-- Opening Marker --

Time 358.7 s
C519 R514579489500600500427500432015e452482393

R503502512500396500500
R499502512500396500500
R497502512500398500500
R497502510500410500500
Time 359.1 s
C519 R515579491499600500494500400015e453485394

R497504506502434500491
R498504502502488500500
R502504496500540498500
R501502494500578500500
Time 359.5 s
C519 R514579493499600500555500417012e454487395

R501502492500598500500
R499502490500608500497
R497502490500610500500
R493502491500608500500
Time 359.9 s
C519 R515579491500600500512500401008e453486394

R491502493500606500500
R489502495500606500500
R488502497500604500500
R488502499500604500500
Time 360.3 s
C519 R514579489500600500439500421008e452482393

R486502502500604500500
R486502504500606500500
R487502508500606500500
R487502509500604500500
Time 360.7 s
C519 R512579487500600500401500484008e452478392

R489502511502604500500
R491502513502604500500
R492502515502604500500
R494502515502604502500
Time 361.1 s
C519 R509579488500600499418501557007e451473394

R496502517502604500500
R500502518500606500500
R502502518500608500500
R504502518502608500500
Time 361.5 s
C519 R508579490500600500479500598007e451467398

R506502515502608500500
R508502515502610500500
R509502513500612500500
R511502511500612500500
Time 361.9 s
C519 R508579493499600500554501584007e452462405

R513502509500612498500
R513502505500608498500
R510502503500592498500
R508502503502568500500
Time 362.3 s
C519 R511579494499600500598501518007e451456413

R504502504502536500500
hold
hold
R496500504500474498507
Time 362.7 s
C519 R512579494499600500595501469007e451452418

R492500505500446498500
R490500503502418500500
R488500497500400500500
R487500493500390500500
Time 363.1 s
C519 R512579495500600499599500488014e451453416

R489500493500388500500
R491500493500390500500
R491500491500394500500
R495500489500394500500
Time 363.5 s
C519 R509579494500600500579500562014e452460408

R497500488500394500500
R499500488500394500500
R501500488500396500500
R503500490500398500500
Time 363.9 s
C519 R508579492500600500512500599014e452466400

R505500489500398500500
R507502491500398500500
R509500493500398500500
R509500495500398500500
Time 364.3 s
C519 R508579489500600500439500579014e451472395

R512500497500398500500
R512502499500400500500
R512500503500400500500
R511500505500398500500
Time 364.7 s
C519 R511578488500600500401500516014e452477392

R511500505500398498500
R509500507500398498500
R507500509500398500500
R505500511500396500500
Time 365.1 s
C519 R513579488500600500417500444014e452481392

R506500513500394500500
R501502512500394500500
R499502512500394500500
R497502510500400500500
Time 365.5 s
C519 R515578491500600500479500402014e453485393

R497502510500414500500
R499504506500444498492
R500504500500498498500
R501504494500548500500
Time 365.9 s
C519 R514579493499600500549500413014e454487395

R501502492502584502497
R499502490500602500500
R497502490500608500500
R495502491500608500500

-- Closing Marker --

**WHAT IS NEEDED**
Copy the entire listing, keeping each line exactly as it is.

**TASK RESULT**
Time 358.7 s
C519 R514579489500600500427500432015e452482393

R503502512500396500500
R499502512500396500500
R497502512500398500500
R497502510500410500500
Time 359.1 s
C519 R515579491499600500494500400015e453485394

R497504506502434500491
R498504502502488500500
R502504496500540498500
R501502494500578500500
Time 359.5 s
C519 R514579493499600500555500417012e454487395

R501502492500598500500
R499502490500608500497
R497502490500610500500
R493502491500608500500
Time 359.9 s
C519 R515579491500600500512500401008e453486394

R491502493500606500500
R489502495500606500500
R488502497500604500500
R488502499500604500500
Time 360.3 s
C519 R514579489500600500439500421008e452482393

R486502502500604500500
R486502504500606500500
R487502508500606500500
R487502509500604500500
Time 360.7 s
C519 R512579487500600500401500484008e452478392

R489502511502604500500
R491502513502604500500
R492502515502604500500
R494502515502604502500
Time 361.1 s
C519 R509579488500600499418501557007e451473394

R496502517502604500500
R500502518500606500500
R502502518500608500500
R504502518502608500500
Time 361.5 s
C519 R508579490500600500479500598007e451467398

R506502515502608500500
R508502515502610500500
R509502513500612500500
R511502511500612500500
Time 361.9 s
C519 R508579493499600500554501584007e452462405

R513502509500612498500
R513502505500608498500
R510502503500592498500
R508502503502568500500
Time 362.3 s
C519 R511579494499600500598501518007e451456413

R504502504502536500500
hold
hold
R496500504500474498507
Time 362.7 s
C519 R512579494499600500595501469007e451452418

R492500505500446498500
R490500503502418500500
R488500497500400500500
R487500493500390500500
Time 363.1 s
C519 R512579495500600499599500488014e451453416

R489500493500388500500
R491500493500390500500
R491500491500394500500
R495500489500394500500
Time 363.5 s
C519 R509579494500600500579500562014e452460408

R497500488500394500500
R499500488500394500500
R501500488500396500500
R503500490500398500500
Time 363.9 s
C519 R508579492500600500512500599014e452466400

R505500489500398500500
R507502491500398500500
R509500493500398500500
R509500495500398500500
Time 364.3 s
C519 R508579489500600500439500579014e451472395

R512500497500398500500
R512502499500400500500
R512500503500400500500
R511500505500398500500
Time 364.7 s
C519 R511578488500600500401500516014e452477392

R511500505500398498500
R509500507500398498500
R507500509500398500500
R505500511500396500500
Time 365.1 s
C519 R513579488500600500417500444014e452481392

R506500513500394500500
R501502512500394500500
R499502512500394500500
R497502510500400500500
Time 365.5 s
C519 R515578491500600500479500402014e453485393

R497502510500414500500
R499504506500444498492
R500504500500498498500
R501504494500548500500
Time 365.9 s
C519 R514579493499600500549500413014e454487395

R501502492502584502497
R499502490500602500500
R497502490500608500500
R495502491500608500500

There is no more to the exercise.